Durante mucho tiempo intenté meditar. Probé audios, técnicas, visualizaciones.. me sentaba, cerraba los ojos y luchaba por apartar los pensamientos, como me decían. Me esforzaba por estar tranquila, por hacerlo bien. Pero la verdad es que no lo lograba. Con el tiempo, comprendí por qué: nadie me había enseñado a meditar.
Y no lo digo en un sentido técnico, sino en lo más profundo: hay que recibir el arte de la meditación como una enseñanza viva.
Para mí, ese punto de inflexión llegó cuando conocí a un Lama, él no me dio fórmulas mágicas. Aprendí que no se trataba de controlar nada, ni de vaciar la mente a la fuerza, sino de educar la mente, como quien cuida un jardín. De observar, de aceptar, de volver una y otra vez al momento presente.. sin lucha.
No estoy hablando aquí de religiones, ni de dogmas. Estoy hablando de algo infinitamente más sencillo y más poderoso: una práctica viva que nos devuelve al presente y nos abre al espíritu.
Para mí la meditación no es sólo un momento de relajación o de descanso. Es la base de toda vida espiritual verdadera. Es un entrenamiento de humildad, de presencia, de entrega. Un camino silencioso hacia el alma.
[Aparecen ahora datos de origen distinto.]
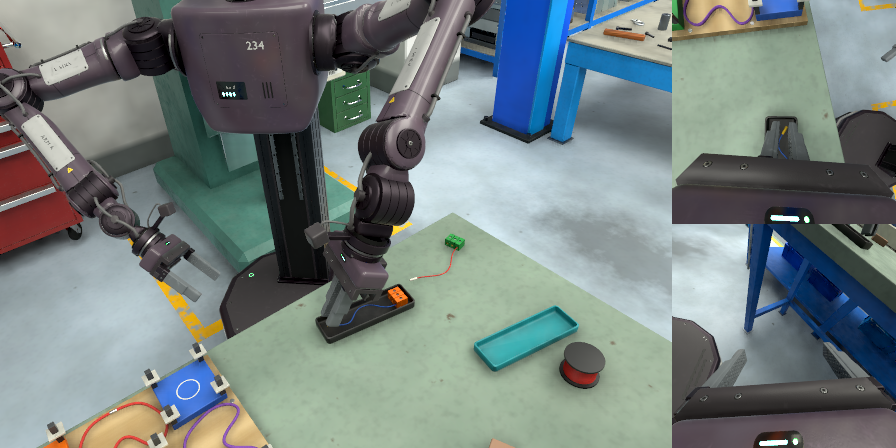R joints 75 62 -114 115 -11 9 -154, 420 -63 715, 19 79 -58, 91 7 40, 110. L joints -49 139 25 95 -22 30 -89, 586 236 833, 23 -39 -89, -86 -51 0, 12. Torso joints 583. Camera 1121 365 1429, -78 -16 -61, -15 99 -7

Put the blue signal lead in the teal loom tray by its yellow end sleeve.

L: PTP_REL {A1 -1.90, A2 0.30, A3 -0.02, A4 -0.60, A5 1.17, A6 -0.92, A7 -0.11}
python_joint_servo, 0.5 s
Yo no empecé a meditar para sentir paz. Curiosamente fue al revés. Primero aprendí los pilares que me llevaron a la paz y después, desde esa tranquilidad nacida de la comprensión, la meditación empezó a florecer por sí sola.
La tradición Budista, sobre todo la tibetana me ha enseñado algo que siempre llevaré conmigo: meditar no es desconectarse del mundo, es empezar a verlo con otros ojos. Es entrar en ese espacio interno donde todo tiene sentido, aunque no haya respuestas.
Y a partir de ahí, comienza otra etapa. La meditación abre una puerta, pero lo que hay al otro lado… eso es un viaje más profundo aún, un camino hacia lo esencial.
Mensaje para quien me lee
“si hoy te sientas aunque sea un minuto.. y respiras y estás contigo.. entonces ya estás empezando a meditar.”